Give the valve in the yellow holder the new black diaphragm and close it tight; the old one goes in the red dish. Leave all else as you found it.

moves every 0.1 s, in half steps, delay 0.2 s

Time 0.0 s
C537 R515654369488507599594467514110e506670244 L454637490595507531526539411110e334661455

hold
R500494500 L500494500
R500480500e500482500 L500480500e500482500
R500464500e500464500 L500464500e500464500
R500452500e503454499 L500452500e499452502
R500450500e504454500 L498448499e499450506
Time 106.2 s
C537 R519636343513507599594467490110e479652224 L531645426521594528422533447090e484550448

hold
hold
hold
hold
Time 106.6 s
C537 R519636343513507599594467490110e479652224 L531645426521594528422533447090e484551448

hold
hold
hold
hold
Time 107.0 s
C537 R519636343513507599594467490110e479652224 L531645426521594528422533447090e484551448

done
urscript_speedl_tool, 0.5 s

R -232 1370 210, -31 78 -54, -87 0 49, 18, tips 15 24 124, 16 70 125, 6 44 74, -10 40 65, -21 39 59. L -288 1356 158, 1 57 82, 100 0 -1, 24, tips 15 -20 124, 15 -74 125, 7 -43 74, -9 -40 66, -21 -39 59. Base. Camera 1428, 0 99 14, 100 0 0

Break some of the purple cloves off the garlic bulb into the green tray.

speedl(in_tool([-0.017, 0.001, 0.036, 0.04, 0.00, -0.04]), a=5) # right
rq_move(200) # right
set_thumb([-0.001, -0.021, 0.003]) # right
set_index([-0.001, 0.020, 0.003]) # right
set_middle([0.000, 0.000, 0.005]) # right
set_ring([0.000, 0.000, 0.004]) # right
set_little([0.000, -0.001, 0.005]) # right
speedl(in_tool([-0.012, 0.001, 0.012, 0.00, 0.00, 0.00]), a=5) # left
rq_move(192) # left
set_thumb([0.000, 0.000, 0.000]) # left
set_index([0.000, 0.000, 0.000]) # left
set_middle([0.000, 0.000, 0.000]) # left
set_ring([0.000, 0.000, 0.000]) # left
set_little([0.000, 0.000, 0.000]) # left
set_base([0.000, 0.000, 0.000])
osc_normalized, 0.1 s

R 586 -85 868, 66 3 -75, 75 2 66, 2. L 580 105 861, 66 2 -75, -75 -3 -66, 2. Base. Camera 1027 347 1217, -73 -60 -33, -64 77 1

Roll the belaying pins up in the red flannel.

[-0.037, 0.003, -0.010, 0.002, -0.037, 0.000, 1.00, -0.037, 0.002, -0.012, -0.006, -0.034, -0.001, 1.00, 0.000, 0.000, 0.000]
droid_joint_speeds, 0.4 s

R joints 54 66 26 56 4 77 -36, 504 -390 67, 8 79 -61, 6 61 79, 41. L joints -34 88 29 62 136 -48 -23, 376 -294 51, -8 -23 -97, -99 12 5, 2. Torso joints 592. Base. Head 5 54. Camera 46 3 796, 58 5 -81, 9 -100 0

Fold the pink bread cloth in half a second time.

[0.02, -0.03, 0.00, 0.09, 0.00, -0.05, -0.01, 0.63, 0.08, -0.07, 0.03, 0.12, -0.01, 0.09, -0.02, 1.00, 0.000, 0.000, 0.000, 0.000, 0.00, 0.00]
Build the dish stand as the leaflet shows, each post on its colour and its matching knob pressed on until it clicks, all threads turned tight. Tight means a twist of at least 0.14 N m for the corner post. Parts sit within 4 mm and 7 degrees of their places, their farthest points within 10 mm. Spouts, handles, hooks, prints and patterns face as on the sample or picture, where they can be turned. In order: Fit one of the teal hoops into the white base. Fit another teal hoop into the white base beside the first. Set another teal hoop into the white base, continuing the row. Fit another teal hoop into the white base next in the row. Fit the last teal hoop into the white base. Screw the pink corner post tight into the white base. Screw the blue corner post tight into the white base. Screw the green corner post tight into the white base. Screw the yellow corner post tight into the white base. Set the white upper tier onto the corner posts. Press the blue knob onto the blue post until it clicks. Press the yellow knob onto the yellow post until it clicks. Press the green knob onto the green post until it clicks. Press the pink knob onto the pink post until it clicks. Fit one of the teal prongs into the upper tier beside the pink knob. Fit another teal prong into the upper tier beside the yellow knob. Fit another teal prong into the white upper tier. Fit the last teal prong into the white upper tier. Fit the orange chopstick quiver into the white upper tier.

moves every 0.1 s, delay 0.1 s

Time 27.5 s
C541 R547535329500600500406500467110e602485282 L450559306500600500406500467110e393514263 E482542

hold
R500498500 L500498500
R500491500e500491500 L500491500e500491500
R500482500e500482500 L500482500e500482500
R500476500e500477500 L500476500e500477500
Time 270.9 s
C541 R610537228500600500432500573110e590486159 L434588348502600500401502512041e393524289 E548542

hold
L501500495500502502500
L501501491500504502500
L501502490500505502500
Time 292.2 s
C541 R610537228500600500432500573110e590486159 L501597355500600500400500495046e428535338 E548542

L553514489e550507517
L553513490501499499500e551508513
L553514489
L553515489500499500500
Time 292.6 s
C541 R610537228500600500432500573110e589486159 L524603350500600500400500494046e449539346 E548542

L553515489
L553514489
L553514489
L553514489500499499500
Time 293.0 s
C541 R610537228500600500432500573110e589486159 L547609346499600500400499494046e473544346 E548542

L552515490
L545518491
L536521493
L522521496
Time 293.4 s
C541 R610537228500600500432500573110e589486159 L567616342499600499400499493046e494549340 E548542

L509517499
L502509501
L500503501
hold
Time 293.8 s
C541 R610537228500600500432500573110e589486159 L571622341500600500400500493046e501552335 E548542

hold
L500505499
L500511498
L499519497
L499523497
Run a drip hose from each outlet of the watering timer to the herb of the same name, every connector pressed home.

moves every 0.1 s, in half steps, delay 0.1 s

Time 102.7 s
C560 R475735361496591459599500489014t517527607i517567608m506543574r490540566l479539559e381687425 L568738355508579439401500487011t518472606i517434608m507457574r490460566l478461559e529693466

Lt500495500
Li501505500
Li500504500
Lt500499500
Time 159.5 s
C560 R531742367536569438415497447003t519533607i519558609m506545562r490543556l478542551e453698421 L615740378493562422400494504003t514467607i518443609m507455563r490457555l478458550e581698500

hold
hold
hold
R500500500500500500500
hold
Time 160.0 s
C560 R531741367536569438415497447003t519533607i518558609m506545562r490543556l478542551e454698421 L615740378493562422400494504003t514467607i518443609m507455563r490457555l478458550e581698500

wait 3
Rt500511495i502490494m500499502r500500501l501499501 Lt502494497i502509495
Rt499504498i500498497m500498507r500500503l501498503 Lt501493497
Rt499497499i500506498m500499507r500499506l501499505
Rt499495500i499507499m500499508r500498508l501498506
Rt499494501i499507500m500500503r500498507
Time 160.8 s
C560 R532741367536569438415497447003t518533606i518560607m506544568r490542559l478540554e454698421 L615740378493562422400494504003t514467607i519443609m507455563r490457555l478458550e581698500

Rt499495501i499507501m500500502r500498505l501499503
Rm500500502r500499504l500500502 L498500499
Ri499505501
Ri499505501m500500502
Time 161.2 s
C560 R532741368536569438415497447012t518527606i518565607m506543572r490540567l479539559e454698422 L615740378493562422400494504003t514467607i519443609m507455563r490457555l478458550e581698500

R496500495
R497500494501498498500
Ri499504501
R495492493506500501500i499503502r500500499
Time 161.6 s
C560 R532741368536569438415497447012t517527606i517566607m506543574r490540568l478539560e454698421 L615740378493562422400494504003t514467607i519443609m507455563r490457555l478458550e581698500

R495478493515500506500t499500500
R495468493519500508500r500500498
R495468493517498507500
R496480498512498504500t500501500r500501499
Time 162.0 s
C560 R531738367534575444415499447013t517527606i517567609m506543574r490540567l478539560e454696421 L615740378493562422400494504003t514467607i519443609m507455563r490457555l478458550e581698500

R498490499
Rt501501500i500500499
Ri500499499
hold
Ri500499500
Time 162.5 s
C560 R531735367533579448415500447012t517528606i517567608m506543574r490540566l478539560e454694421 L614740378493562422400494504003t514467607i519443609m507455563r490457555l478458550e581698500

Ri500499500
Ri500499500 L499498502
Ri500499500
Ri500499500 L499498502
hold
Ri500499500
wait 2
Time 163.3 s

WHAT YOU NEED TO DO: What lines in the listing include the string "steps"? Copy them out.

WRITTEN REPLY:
moves every 0.1 s, in half steps, delay 0.2 s
moves every 0.1 s, in half steps, delay 0.1 s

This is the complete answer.